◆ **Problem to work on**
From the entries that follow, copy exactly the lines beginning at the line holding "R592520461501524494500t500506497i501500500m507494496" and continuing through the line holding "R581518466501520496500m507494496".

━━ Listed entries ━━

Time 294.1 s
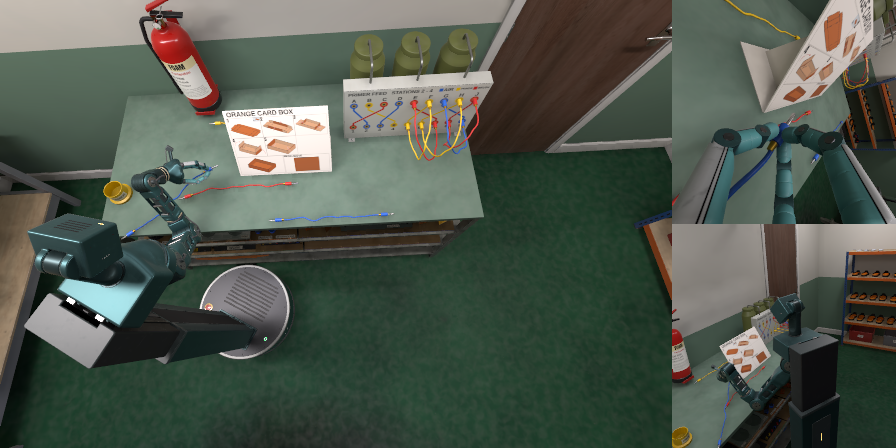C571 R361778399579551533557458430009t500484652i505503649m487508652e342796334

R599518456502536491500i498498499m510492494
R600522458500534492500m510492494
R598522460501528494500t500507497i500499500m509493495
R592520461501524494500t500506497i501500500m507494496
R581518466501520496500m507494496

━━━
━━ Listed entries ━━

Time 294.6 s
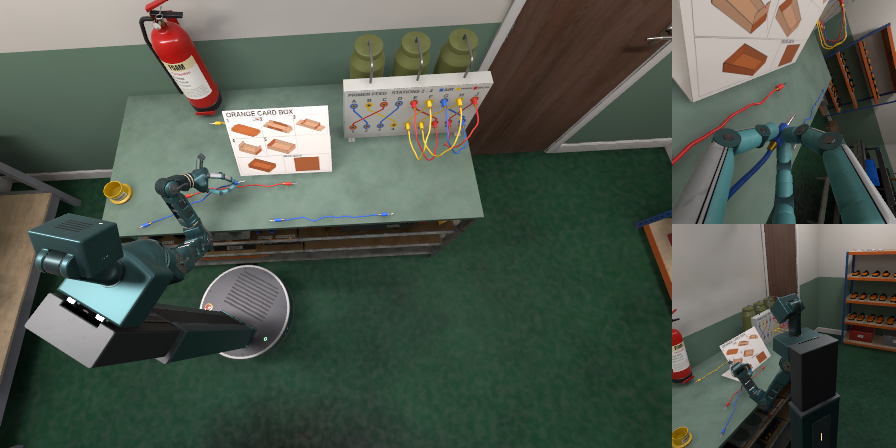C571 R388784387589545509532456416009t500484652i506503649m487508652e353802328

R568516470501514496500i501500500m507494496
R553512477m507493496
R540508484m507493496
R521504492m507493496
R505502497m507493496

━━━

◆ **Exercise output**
R592520461501524494500t500506497i501500500m507494496
R581518466501520496500m507494496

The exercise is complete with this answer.